Hi Alexander, On Mon, Jun 9, 2025 at 2:00 AM Alexander Lakhin <exclus...@gmail.com> wrote: > Please look at the following script, which falsifies an assertion
> TRAP: failed Assert("!BTScanPosIsPinned(so->currPos)"), File: "nbtutils.c", > Line: 3379, PID: 1621028 I can reproduce this. I think that it's an old bug. The problem is related to mark/restore (used by merge joins), where nbtree can sometimes independently hold a second pin on leaf pages (albeit very briefly, inside _bt_steppage). The cause of the failure of my recently-added assertion is that it assumes that so->dropPin always implies !BTScanPosIsPinned(so->currPos) at the start of _bt_killitems.
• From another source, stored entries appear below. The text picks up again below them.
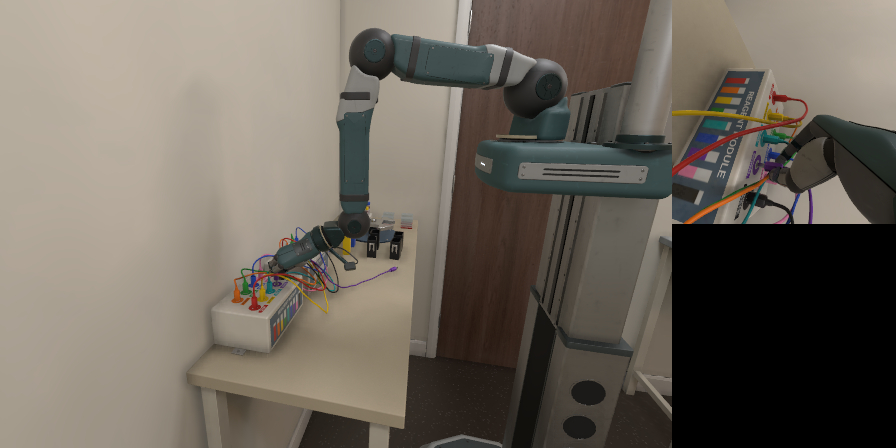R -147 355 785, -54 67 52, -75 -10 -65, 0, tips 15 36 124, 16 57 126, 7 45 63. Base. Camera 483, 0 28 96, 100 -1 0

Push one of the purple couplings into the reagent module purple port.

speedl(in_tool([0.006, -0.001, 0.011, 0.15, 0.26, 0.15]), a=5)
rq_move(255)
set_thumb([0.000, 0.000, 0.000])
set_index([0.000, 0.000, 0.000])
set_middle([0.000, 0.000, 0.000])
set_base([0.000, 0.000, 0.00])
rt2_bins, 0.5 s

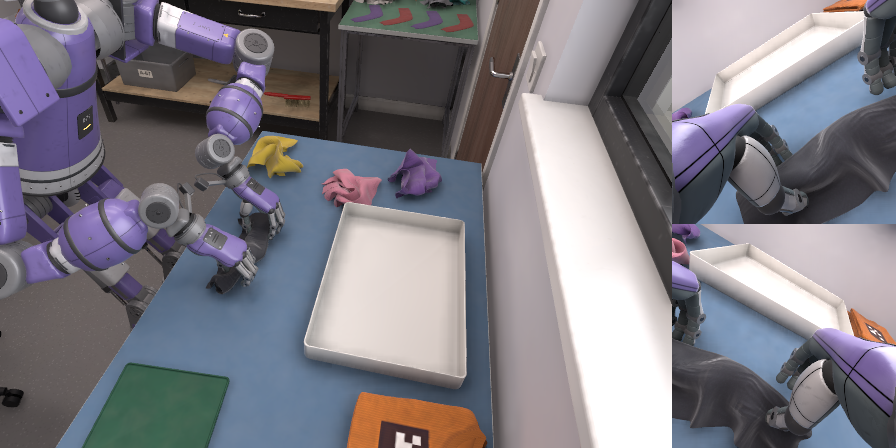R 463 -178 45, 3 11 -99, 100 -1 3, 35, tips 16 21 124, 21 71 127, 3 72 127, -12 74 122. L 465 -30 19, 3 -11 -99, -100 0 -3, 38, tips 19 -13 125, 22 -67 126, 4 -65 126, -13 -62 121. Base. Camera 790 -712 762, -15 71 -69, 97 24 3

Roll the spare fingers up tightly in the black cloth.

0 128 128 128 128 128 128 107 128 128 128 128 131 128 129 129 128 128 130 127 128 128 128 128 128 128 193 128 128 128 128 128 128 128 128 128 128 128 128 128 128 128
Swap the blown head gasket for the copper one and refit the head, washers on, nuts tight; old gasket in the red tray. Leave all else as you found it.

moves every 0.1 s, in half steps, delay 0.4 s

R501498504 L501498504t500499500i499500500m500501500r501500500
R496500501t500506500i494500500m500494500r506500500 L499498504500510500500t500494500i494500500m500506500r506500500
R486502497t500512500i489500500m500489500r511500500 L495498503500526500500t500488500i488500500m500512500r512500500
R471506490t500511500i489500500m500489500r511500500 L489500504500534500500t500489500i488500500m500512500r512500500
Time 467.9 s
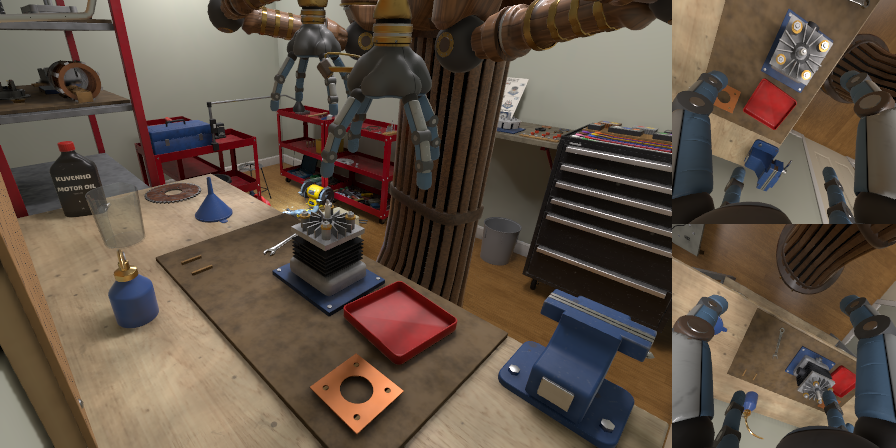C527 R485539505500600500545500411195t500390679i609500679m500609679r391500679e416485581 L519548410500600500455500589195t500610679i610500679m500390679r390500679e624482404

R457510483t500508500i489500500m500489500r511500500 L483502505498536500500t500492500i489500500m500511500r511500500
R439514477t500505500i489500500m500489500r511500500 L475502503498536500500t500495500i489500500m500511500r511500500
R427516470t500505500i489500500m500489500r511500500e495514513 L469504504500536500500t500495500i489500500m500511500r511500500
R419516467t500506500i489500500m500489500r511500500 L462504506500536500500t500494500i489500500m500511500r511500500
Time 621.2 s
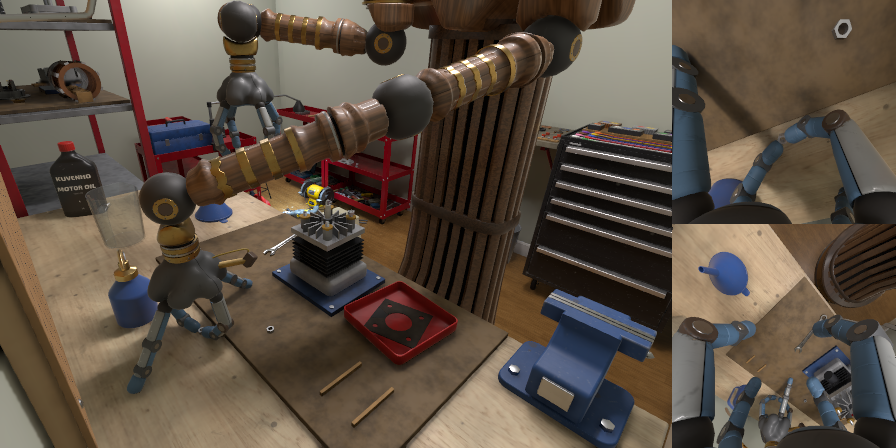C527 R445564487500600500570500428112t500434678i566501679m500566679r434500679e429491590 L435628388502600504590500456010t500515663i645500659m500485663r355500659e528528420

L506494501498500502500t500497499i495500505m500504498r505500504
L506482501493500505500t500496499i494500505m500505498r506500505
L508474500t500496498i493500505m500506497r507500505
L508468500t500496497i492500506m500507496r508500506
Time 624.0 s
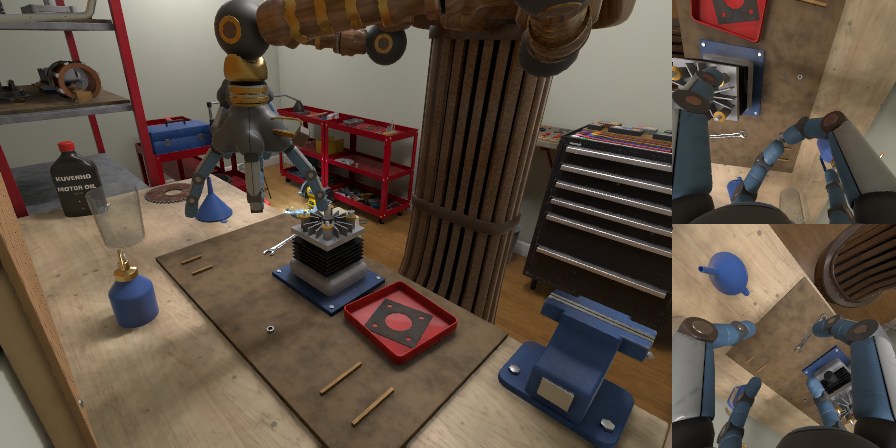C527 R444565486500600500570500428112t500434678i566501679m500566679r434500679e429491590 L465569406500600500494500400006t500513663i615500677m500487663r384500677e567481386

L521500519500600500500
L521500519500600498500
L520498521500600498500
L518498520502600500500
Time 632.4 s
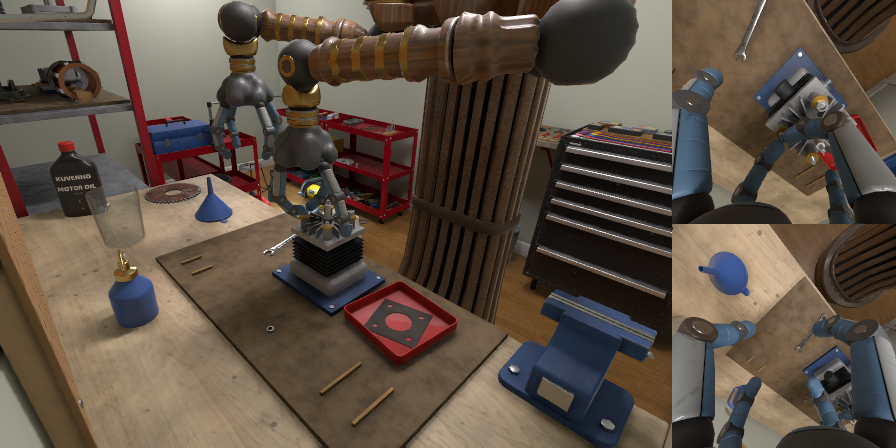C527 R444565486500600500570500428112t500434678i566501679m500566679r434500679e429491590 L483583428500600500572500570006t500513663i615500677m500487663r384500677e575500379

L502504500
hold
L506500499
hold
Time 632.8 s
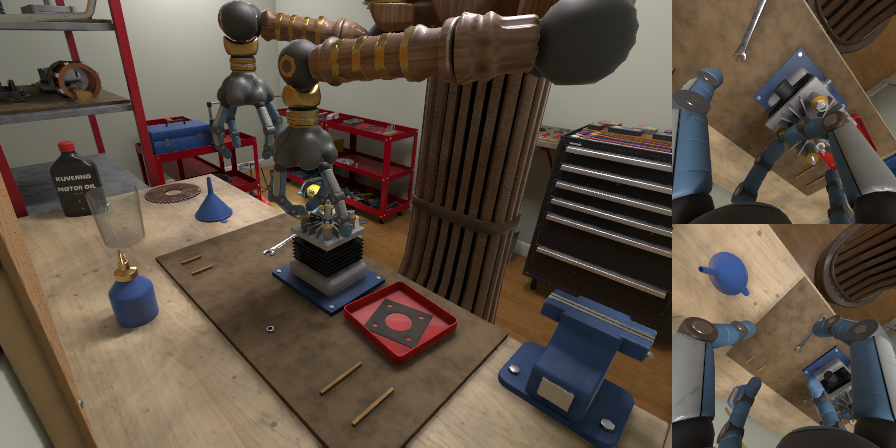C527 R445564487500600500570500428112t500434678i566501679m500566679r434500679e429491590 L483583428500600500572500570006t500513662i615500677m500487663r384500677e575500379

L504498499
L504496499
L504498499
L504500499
I don't think that that assumption is unreasonable, even in light of this assertion problem. I think that the real problem is the way that _bt_killitems releases resources. _bt_killitems doesn't try to leave so->currPos as it was at the start of its call -- this is nothing new. The overall effect is that during so->dropPin _bt_steppage calls, we *generally* don't call IncrBufferRefCount in the "bump pin on current buffer for assignment to mark buffer" path, but *will* call IncrBufferRefCount when we happened to need to call _bt_killitems. Calling _bt_killitems shouldn't have these side-effects. I can make the assertion failure go away by teaching _bt_killitems to leave so->currPos in the same state that it was in when _bt_killitems was called. If there was no pin on the page when _bt_killitems was called, then there should be no pin held when it returns. See the attached patch. As I said, I think that this is actually an old bug. After all, _bt_killitems is required to test so->currPos.lsn against the same page's current LSN if the page pin was dropped since _bt_readpage was first called -- regardless of any other details. I don't think that it'll consistently do that in this hard-to-test mark/restore path on any Postgres version, so there might be a risk of failing to detect an unsafe concurrent TID recycling hazard. I've always thought that the whole idiom of testing BTScanPosIsPinned() in a bunch of places was very brittle. I wonder if it makes sense to totally replace those calls/tests with similar tests of the new so->dropPin field. -- Peter Geoghegan
v1-0001-Fix-issue-with-mark-restore-nbtree-pins.patch
Description: Binary data